Essentially, I'm asking why this does not compile:
interface Constructor<T> {
new (...args: any[]): T;
}
function ConstructorFactory<T>(t: T) {
return t as any as Constructor<T>; // pretend we build a new class surrounding t somehow
}
class A extends ConstructorFactory({a: 11}) {
}
function AFactory<T>(t: T) {
return class AnonymousA extends ConstructorFactory(t) {
};
}
The error is the line with AnonymousA and says:
Base constructor return type 'T' is not a class or interface type.
The main thing I haven't been able to grasp is why I am able to define class A ok, but not AnonymousA. The generated javascript looks pretty similar for both, so I'm pretty sure this is either a bug, a subtle difference between anonymous classes and regular classes, or something I haven't learned about types. My bet is on the third option?
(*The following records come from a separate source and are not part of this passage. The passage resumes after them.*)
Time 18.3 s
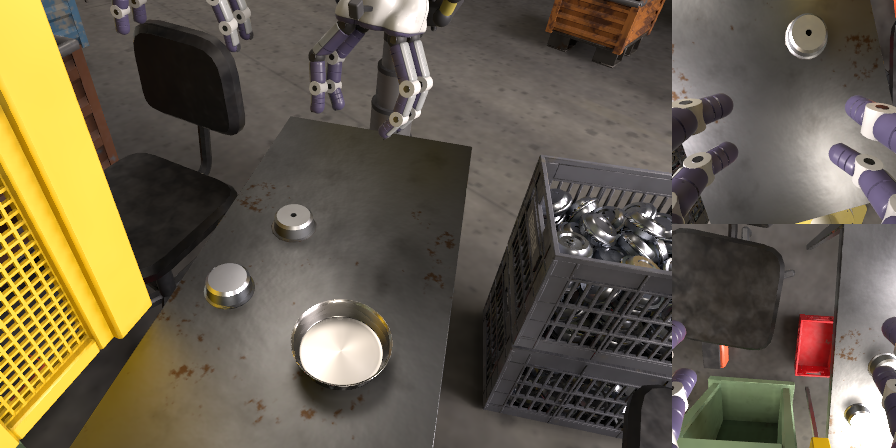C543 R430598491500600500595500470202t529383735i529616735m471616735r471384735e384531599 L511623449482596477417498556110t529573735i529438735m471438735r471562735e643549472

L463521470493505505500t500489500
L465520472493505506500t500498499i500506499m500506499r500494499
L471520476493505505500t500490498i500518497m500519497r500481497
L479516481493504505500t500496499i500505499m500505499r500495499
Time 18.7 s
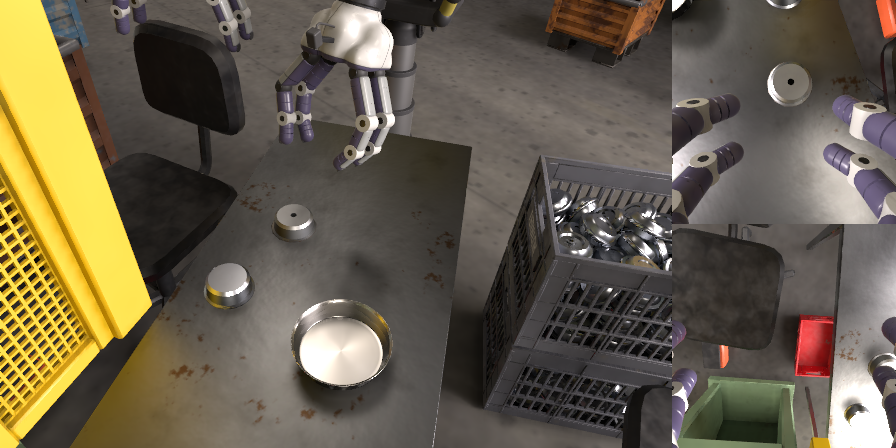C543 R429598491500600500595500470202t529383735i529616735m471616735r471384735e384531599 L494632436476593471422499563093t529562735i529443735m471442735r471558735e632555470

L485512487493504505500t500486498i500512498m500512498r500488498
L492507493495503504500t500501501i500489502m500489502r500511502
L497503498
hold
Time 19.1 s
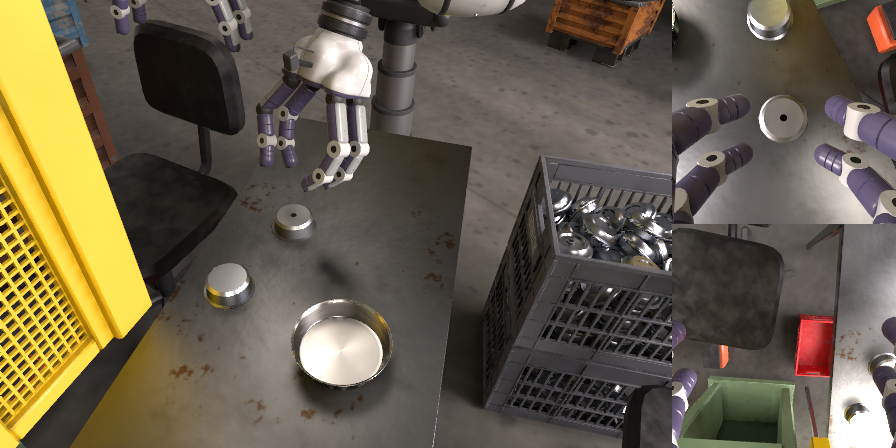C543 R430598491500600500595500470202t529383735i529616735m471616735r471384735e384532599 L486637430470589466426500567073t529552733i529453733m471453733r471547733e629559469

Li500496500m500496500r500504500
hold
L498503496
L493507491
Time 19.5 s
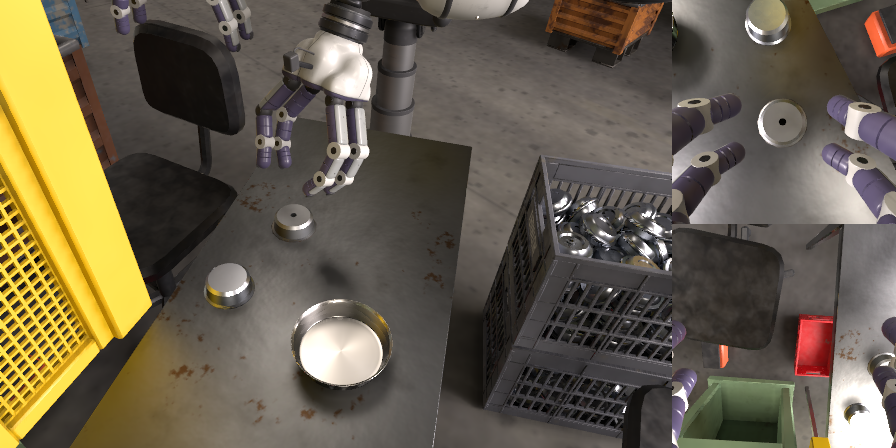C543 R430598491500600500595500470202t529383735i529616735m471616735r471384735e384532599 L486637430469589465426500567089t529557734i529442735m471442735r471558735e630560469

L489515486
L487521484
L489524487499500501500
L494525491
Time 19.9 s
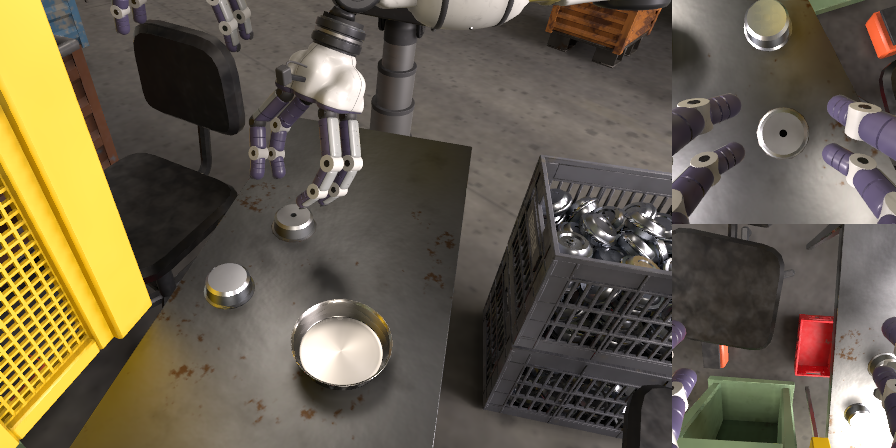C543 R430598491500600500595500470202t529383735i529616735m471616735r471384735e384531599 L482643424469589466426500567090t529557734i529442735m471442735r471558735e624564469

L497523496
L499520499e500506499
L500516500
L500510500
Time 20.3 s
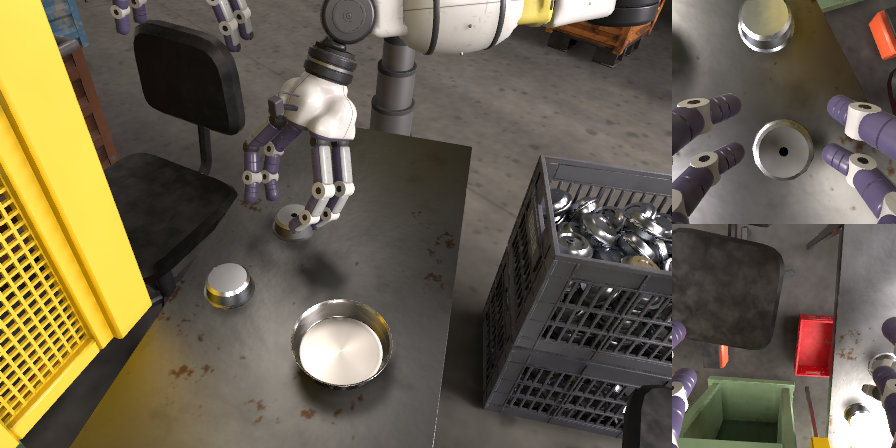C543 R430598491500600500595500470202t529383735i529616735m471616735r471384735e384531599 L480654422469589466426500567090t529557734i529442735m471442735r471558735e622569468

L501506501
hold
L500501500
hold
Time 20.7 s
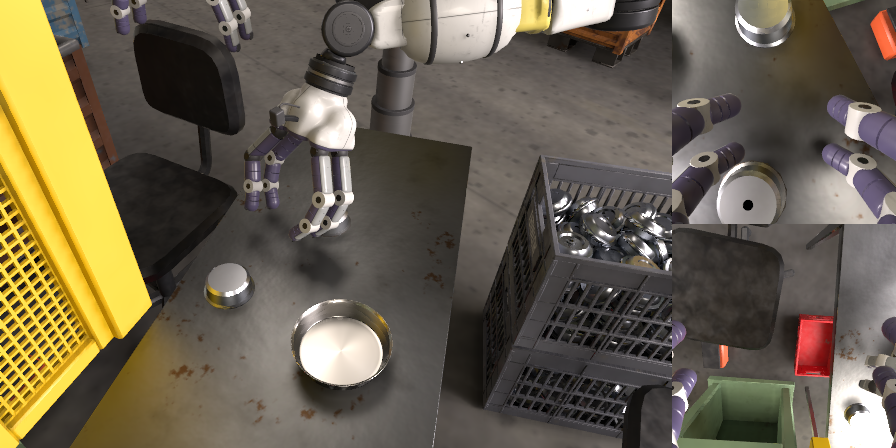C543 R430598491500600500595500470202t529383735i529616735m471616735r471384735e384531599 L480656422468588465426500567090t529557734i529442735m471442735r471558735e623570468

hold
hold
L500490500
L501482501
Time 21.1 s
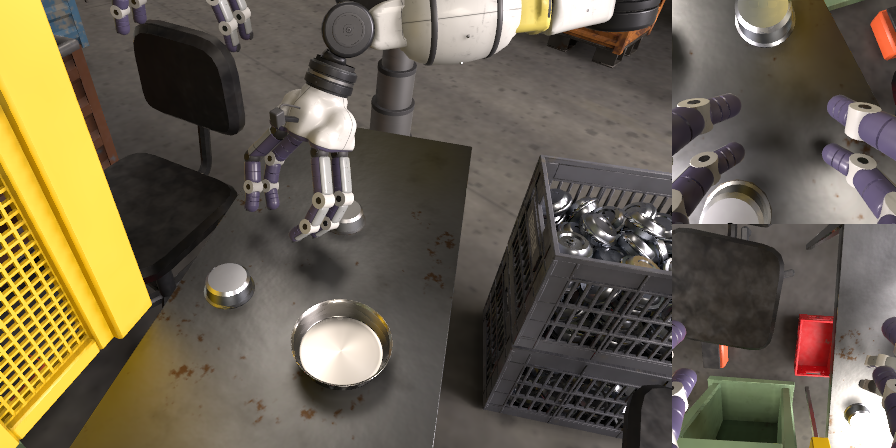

For context, this came from trying to use immutablejs records as classes. There is a lot of posts about this not working, but I haven't found anyone explain what I think is maybe a simpler example?
Also, I just wrote ConstructorFactory as an sketch quickly, I am aware that it's not actually returning a Constructor<T>. But I'm pretty sure typescript see's it as the right type.
Thanks for any help! Sorry if it's a duplicate question.